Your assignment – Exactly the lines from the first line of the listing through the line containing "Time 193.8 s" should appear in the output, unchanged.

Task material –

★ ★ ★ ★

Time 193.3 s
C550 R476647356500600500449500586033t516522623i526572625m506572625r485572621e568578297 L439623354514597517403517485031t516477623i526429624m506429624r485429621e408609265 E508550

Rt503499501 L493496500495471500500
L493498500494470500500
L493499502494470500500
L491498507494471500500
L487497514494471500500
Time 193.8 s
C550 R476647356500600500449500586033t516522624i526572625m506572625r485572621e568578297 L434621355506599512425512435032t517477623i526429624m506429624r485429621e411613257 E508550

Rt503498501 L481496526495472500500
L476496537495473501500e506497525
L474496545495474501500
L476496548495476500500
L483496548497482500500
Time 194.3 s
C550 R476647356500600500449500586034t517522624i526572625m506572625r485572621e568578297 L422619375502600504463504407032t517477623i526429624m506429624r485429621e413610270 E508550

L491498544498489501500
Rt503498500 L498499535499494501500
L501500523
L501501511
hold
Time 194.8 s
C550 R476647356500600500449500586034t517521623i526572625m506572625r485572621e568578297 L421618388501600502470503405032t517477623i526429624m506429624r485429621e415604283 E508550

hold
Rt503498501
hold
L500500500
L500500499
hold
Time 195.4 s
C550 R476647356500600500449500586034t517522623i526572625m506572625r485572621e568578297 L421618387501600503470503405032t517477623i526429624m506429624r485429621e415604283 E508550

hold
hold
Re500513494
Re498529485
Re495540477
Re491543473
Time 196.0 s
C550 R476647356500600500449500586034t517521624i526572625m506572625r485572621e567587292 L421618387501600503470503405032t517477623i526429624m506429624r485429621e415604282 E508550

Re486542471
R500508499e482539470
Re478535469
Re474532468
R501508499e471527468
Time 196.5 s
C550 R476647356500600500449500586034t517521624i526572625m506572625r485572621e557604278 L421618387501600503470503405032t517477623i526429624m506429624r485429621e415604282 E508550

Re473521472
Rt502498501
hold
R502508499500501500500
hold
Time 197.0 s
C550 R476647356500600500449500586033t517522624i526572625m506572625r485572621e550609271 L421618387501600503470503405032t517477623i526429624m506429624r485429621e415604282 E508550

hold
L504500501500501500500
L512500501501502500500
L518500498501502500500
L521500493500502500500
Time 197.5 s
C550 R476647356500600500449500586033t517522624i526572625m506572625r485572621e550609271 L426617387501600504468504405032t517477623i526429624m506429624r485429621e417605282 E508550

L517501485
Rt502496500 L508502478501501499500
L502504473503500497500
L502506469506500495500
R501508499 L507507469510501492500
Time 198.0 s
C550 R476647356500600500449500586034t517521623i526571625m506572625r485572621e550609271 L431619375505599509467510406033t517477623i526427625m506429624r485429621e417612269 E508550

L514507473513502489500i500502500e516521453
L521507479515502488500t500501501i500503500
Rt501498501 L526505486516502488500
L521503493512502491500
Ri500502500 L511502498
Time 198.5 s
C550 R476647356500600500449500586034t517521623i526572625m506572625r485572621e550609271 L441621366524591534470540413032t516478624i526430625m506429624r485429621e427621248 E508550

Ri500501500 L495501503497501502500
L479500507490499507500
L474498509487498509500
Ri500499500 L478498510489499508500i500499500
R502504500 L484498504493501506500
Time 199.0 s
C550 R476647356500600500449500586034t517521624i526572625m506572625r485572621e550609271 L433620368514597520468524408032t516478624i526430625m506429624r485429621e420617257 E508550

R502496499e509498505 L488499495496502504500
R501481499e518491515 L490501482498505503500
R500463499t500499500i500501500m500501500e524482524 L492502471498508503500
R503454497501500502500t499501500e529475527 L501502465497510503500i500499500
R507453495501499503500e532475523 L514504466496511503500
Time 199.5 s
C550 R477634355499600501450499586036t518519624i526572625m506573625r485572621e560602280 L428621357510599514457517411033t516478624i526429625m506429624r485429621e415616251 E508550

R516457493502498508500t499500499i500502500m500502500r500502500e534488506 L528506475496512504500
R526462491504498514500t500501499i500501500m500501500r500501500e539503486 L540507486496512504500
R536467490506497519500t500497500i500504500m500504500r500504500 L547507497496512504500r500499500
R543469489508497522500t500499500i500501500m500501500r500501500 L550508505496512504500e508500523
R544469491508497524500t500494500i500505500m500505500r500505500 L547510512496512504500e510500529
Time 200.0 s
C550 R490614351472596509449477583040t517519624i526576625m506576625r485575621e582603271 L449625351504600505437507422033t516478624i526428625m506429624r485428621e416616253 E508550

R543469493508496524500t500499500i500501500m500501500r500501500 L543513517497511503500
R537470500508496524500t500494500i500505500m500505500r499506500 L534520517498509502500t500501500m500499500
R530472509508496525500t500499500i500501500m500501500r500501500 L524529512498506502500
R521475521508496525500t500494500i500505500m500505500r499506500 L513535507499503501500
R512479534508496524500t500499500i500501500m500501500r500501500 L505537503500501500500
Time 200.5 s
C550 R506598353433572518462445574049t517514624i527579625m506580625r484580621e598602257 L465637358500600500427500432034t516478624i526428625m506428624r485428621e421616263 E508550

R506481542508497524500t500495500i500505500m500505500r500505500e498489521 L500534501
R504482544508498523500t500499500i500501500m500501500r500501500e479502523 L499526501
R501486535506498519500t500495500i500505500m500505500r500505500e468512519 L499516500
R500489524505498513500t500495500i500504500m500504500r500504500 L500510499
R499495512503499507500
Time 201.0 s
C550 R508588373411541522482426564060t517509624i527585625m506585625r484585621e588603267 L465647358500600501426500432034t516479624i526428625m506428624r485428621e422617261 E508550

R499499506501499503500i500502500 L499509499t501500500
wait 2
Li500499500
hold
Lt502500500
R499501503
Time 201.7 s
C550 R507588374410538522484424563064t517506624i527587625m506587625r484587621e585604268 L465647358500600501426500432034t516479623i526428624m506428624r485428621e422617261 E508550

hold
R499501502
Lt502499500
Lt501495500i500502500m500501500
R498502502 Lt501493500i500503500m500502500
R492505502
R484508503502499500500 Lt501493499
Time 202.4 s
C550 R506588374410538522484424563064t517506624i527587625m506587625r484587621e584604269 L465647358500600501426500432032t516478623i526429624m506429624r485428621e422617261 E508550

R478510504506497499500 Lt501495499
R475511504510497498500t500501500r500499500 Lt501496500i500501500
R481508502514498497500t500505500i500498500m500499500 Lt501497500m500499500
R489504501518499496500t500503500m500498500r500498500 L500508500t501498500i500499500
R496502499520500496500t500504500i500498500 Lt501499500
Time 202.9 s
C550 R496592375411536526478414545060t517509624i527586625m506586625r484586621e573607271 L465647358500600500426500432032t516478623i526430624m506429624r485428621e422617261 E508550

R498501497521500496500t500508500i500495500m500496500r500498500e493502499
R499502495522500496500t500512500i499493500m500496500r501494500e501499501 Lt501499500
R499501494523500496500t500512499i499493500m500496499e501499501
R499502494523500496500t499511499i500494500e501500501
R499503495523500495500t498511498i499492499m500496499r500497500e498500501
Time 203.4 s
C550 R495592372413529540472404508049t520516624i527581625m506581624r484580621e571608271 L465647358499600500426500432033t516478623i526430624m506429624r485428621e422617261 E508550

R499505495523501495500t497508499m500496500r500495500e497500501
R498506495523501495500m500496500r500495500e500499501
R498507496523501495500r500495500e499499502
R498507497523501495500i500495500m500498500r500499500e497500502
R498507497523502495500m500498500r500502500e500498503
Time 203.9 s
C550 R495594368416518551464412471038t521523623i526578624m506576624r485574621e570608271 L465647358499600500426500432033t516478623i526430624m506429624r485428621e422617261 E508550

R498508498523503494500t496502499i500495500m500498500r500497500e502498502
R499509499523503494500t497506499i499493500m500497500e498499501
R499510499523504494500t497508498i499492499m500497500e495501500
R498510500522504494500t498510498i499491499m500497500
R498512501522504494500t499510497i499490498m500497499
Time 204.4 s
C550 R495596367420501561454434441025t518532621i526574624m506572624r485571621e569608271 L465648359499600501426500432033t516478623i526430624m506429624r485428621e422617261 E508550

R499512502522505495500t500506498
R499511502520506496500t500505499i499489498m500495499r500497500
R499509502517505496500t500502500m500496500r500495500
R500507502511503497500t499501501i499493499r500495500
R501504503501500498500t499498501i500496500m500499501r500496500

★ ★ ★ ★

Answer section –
Time 193.3 s
C550 R476647356500600500449500586033t516522623i526572625m506572625r485572621e568578297 L439623354514597517403517485031t516477623i526429624m506429624r485429621e408609265 E508550

Rt503499501 L493496500495471500500
L493498500494470500500
L493499502494470500500
L491498507494471500500
L487497514494471500500
Time 193.8 s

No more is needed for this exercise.